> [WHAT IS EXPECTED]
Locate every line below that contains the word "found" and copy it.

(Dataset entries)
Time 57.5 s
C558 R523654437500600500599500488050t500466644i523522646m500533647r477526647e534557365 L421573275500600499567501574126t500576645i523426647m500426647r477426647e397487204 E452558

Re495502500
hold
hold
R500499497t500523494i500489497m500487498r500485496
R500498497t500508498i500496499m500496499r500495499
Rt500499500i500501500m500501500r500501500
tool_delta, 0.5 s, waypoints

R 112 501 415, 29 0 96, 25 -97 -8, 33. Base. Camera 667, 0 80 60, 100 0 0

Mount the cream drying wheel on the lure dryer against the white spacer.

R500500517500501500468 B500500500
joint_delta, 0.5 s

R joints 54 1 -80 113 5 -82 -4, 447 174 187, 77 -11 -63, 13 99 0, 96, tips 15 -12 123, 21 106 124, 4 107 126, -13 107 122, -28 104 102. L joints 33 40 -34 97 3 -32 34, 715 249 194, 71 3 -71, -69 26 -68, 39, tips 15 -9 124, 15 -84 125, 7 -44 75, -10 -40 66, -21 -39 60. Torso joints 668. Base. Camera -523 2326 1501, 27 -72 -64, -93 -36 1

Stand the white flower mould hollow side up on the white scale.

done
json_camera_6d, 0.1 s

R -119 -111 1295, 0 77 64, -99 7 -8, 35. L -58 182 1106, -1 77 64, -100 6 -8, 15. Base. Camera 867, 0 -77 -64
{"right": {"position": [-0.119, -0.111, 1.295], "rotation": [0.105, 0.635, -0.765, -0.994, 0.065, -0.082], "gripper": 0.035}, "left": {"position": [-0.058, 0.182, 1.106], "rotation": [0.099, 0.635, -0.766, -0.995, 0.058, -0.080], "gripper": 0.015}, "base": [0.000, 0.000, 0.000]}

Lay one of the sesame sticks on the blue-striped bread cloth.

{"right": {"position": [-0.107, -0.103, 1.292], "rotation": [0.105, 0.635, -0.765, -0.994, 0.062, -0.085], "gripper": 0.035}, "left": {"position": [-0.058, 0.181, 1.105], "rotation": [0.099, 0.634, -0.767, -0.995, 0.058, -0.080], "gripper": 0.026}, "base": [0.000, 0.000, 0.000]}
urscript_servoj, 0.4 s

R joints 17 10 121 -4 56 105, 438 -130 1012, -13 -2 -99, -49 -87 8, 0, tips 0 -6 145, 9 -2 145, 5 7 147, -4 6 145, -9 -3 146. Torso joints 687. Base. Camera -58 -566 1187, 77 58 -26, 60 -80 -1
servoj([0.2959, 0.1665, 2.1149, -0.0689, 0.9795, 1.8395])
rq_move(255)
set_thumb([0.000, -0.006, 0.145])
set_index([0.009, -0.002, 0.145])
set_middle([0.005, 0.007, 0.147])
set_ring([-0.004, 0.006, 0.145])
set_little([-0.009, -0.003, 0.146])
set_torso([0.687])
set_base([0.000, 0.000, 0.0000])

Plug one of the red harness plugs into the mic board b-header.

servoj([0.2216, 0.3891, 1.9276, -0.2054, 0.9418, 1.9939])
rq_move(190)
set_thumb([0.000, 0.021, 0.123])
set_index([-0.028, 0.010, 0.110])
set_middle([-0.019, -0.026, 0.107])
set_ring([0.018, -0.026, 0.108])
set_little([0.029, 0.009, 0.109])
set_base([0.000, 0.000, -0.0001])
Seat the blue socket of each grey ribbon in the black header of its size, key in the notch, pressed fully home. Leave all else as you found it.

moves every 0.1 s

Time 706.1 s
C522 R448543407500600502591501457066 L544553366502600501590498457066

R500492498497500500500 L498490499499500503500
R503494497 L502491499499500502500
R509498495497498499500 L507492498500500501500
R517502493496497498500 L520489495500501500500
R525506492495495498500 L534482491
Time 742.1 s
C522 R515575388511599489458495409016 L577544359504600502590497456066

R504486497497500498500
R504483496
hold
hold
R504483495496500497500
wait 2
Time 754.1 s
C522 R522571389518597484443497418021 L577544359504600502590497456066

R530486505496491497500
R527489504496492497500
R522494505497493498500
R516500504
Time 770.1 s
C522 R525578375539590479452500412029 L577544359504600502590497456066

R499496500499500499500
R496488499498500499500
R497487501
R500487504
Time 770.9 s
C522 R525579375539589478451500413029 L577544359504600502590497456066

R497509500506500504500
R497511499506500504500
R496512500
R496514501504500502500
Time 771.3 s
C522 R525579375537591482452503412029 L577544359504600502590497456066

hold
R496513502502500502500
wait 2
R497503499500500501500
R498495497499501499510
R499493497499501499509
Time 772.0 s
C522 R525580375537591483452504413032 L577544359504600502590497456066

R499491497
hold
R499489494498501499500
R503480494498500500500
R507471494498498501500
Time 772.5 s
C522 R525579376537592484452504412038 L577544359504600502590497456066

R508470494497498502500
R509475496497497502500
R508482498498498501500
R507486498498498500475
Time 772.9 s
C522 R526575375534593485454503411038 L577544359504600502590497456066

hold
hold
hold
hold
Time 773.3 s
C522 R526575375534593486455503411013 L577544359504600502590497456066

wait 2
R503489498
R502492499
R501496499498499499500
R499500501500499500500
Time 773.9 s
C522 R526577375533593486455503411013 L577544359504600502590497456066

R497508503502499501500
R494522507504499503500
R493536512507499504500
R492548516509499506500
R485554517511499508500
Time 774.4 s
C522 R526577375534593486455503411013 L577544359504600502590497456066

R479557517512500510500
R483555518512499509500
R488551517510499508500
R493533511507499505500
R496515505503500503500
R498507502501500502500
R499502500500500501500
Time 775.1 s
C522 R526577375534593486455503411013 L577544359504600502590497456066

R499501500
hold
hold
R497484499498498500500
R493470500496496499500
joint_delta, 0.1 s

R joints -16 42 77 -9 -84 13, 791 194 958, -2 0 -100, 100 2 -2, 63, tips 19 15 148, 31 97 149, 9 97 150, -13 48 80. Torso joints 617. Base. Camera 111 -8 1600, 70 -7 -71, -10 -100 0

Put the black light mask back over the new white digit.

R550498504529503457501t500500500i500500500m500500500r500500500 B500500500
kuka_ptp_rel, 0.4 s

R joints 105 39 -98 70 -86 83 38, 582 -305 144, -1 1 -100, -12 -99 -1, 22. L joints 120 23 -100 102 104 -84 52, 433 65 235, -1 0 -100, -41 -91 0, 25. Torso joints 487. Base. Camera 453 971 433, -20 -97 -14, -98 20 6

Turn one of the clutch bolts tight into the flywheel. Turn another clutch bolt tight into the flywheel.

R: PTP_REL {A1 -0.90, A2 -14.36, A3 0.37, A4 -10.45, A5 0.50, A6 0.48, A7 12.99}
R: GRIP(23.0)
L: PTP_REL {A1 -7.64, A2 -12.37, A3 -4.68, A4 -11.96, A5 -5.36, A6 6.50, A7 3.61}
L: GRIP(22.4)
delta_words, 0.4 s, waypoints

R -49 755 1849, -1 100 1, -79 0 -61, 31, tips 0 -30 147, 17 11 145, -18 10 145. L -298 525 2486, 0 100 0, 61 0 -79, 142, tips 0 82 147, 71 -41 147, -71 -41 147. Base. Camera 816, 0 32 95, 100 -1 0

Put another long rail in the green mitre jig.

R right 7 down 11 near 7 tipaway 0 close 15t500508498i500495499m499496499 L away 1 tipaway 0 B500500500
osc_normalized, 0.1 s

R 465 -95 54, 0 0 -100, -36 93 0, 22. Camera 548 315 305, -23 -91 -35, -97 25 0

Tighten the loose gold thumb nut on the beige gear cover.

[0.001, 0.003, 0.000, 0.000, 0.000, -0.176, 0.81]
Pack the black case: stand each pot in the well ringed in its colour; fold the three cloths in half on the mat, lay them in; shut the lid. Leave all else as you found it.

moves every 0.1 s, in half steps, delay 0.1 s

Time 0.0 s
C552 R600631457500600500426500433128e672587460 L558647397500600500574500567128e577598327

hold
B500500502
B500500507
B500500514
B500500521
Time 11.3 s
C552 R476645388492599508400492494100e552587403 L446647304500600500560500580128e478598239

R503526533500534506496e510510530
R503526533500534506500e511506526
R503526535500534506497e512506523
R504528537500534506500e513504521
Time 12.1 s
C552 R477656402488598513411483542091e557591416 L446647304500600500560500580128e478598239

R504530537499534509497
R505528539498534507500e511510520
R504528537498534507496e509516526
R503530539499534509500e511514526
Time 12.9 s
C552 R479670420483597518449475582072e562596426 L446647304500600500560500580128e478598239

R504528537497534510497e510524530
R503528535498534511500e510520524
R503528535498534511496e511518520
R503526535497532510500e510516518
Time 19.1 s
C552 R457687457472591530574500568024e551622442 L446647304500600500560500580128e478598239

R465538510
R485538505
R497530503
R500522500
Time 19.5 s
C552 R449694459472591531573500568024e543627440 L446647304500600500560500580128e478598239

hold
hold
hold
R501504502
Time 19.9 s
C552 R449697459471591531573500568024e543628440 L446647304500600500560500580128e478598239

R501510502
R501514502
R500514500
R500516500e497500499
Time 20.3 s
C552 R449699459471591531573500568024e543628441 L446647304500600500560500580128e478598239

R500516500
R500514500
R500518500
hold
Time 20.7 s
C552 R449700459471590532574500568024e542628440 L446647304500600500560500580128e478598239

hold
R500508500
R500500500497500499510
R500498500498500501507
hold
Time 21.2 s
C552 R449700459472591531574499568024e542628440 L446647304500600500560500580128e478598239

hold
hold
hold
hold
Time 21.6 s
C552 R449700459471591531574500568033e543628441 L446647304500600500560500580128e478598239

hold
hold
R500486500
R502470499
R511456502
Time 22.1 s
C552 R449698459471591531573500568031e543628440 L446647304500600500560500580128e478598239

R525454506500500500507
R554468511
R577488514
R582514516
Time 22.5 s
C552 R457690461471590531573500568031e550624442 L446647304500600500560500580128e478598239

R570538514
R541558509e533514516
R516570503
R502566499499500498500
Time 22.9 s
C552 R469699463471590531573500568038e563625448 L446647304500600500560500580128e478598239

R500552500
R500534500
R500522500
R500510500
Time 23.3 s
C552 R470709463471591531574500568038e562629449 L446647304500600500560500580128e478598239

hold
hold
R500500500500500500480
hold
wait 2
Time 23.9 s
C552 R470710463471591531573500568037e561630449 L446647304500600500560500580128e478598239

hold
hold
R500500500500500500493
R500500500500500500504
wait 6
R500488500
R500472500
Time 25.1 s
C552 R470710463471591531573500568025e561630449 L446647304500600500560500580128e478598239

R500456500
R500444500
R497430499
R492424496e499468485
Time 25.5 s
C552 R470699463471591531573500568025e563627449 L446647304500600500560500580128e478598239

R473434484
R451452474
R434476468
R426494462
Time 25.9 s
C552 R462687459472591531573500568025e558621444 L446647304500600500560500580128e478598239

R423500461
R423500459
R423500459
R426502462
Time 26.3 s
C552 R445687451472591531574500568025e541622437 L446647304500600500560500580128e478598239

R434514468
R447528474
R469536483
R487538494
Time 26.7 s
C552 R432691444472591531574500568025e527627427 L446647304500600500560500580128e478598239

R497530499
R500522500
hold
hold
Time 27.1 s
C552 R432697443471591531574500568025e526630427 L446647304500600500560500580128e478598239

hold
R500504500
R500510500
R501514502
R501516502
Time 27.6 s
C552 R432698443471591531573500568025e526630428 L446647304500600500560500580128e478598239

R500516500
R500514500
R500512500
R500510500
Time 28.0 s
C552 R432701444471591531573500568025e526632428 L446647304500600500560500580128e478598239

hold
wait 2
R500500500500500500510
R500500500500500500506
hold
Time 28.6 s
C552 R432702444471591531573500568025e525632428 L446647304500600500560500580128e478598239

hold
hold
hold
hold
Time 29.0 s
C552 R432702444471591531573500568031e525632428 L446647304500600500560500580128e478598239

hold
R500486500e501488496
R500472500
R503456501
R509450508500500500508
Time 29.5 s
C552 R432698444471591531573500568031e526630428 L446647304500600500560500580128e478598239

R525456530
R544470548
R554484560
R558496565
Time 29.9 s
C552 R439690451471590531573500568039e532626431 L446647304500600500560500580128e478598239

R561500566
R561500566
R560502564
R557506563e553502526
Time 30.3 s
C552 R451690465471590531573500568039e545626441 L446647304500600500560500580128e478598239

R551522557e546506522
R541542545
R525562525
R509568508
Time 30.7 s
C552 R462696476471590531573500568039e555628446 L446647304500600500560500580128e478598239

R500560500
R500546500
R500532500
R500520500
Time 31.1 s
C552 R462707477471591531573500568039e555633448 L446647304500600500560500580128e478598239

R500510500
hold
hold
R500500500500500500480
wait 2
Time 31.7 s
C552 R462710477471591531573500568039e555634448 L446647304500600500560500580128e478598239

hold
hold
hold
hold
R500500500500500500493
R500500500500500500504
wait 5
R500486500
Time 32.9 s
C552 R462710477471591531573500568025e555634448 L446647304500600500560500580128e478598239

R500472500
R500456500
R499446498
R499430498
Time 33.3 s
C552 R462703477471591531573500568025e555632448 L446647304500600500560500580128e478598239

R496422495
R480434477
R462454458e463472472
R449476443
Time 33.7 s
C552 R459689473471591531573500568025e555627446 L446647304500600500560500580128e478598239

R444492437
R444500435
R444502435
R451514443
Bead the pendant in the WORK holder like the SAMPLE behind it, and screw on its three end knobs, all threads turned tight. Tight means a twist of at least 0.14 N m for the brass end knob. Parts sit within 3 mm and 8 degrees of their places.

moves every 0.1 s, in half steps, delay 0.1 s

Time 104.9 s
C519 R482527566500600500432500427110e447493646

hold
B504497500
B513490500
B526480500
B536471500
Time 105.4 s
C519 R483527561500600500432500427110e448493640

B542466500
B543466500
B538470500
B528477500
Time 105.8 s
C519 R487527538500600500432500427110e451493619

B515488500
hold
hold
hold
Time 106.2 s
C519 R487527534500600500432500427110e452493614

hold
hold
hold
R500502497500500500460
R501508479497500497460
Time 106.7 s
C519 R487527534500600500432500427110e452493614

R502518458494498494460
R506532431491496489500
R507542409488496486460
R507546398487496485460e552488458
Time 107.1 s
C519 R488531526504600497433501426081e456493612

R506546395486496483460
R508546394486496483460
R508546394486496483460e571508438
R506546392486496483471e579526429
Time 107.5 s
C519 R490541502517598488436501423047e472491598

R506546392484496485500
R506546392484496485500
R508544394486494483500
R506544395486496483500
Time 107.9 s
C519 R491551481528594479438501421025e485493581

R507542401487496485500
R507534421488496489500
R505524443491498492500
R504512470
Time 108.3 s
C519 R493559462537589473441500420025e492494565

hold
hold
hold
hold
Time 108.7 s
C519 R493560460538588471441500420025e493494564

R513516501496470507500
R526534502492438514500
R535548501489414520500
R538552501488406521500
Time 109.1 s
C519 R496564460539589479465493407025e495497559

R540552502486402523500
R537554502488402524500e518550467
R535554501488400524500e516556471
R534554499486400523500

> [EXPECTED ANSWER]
Seat the blue socket of each grey ribbon in the black header of its size, key in the notch, pressed fully home. Leave all else as you found it.
Pack the black case: stand each pot in the well ringed in its colour; fold the three cloths in half on the mat, lay them in; shut the lid. Leave all else as you found it.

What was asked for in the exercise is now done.